And how to rate Tyrrell that year? Up against a tremendous power disadvantage as almost every rival now had turbos and it was still stuck with a Ford Cosworth, yet also benefitting from its nimble car and power delivery on occasion. And ultimately all in vain as a technical row led to the team being thrown out of the entire season.

Amid all that, Bellof’s pursuit of Alain Prost and Senna for Monaco victory in the wet and Brundle chasing down Nelson Piquet for the Detroit lead in the dry, plus three other points finishes from the opening four races between them, are achievements that can’t be argued with.

1 – Max Verstappen/Carlos Sainz Jr

Toro Rosso 2015

Motor Racing Formula One Testing Preparation Day Jerez, Spain

It’s surprising given the team’s purpose that Toro Rosso only once went into an F1 season with two rookies, with some degree of overlap with a (slightly) more experienced driver in every other year.

But when it did do that, what a pair of rookies it had.
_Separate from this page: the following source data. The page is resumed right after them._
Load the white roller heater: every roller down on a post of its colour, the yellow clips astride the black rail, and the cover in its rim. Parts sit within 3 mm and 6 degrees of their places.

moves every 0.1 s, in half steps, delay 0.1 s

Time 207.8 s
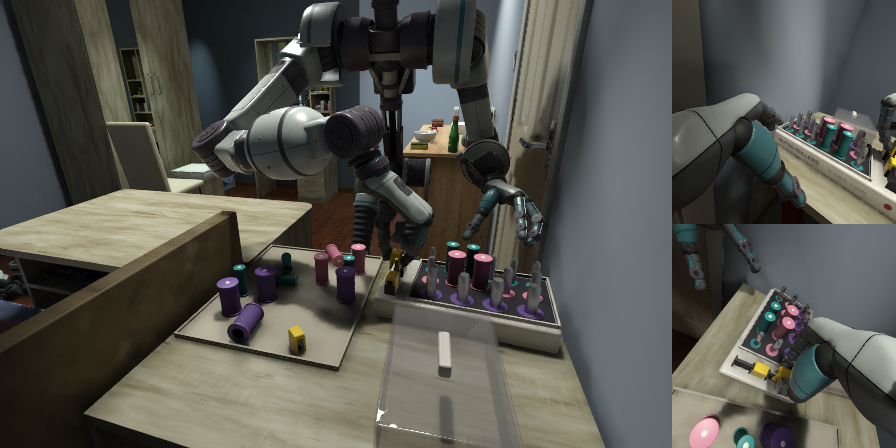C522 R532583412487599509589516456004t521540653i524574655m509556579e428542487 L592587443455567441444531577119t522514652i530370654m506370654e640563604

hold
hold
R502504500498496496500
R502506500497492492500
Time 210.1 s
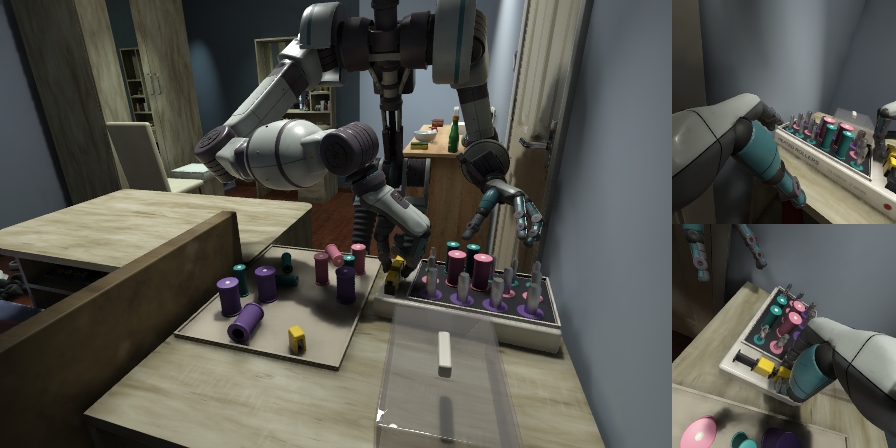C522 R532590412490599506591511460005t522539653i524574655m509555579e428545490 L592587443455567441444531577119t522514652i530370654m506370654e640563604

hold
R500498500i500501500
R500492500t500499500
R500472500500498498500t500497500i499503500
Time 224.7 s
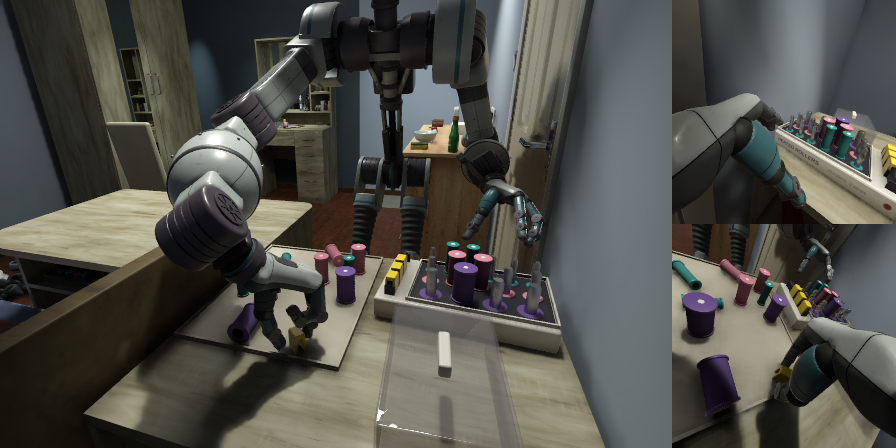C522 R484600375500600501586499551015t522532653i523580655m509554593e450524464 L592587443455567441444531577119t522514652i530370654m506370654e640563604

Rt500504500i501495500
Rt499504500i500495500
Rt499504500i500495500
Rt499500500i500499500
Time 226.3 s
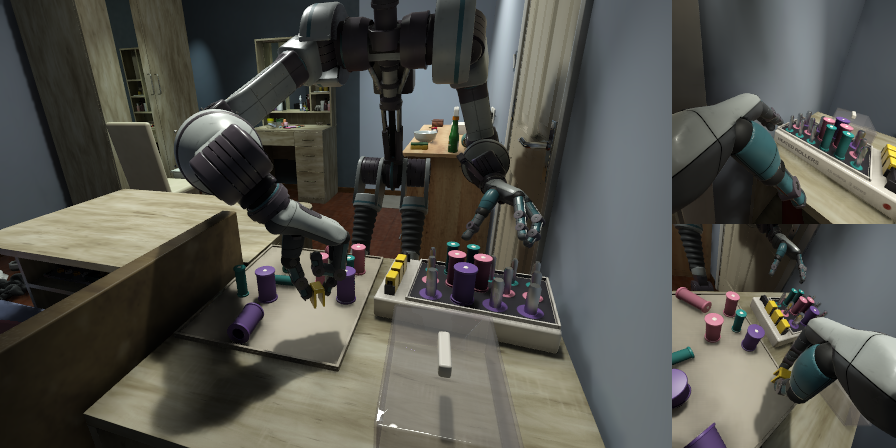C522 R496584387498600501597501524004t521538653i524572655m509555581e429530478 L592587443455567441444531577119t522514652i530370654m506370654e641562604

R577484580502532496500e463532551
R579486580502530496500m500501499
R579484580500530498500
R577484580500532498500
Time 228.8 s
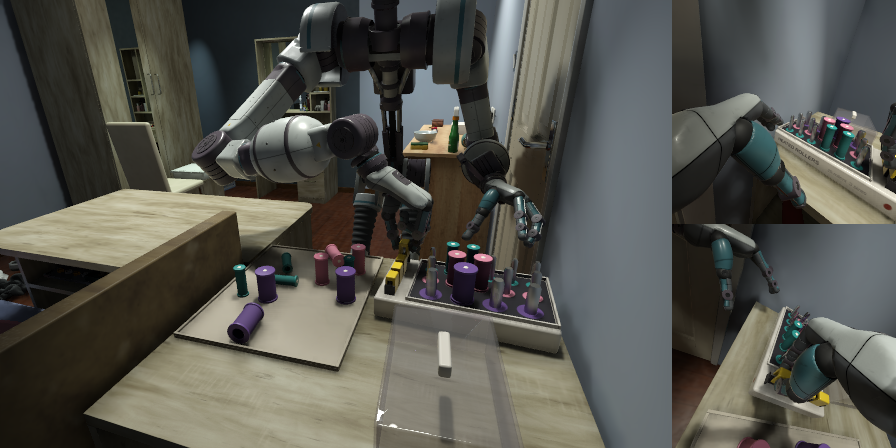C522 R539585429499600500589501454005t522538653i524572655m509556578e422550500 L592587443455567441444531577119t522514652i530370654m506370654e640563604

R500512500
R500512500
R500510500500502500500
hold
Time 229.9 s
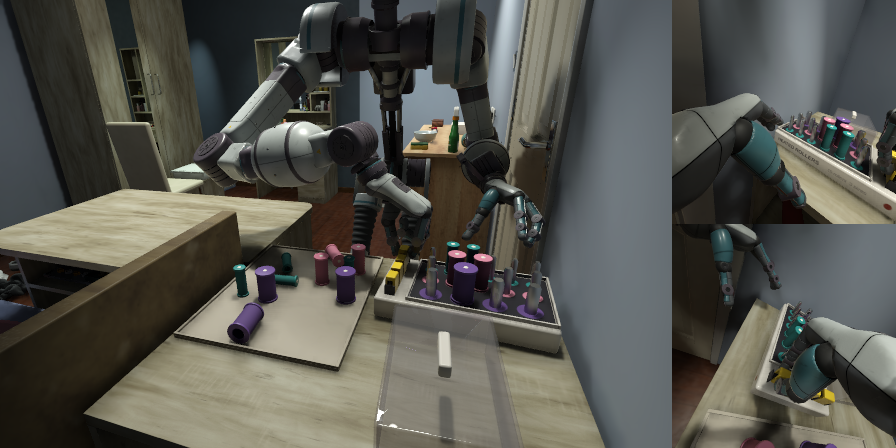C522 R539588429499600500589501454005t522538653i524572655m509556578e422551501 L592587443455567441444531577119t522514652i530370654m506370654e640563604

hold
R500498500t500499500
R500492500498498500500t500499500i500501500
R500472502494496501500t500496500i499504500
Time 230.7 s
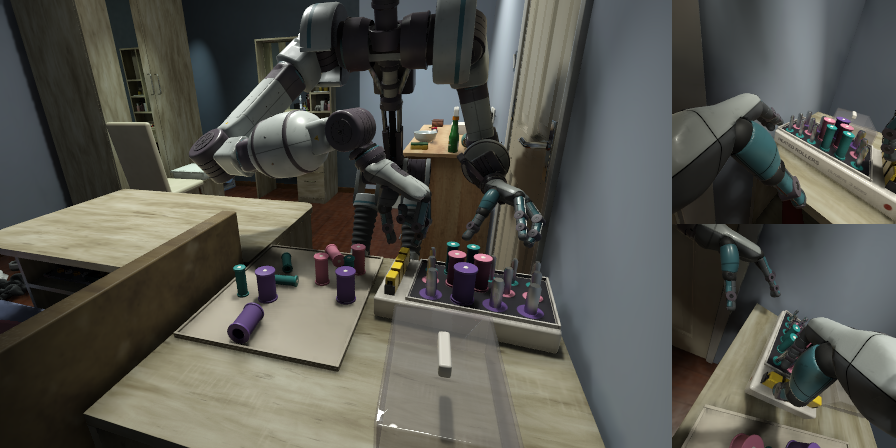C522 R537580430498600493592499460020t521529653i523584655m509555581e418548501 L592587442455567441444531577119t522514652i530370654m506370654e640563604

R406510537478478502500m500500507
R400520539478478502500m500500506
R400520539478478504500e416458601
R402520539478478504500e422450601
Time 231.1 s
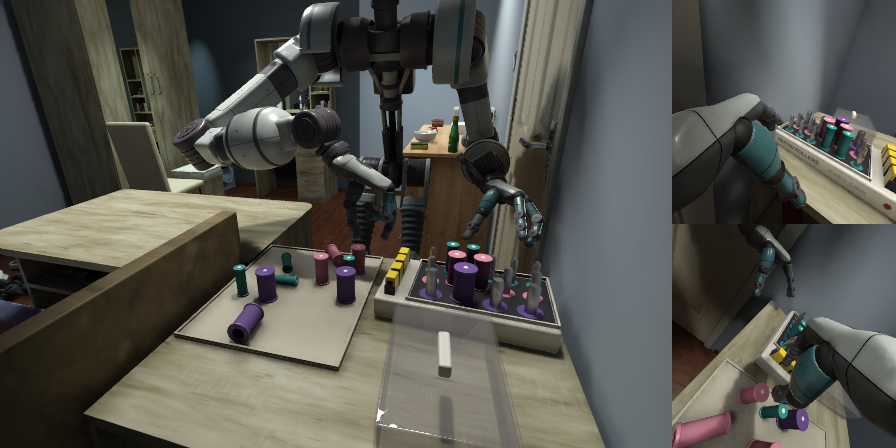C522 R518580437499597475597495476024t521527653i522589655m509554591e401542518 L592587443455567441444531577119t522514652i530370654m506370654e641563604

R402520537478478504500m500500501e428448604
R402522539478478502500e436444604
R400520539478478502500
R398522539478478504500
Verstappen ended up with the higher-profile results and a substantially larger points tally, but Sainz had the worst of the reliability troubles that afflicted both of them.
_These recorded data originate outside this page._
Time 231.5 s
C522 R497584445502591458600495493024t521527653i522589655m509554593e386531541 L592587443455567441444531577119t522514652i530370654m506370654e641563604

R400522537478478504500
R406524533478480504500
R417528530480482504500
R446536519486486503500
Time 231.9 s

It was clear from their qualifying peaks and their superb racecraft that both had huge F1 futures – as proved by what they’re up to six years on, going into 2021 poised for a first title shot and representing Ferrari respectively.

Though there were incidents (some of them very messy) and missed opportunities as you would expect from such an inexperienced line-up, their maturity and composure overall was startling right from the start of testing, especially considering Verstappen was only 17.

This was the chance their whole lives had been geared towards, and it showed.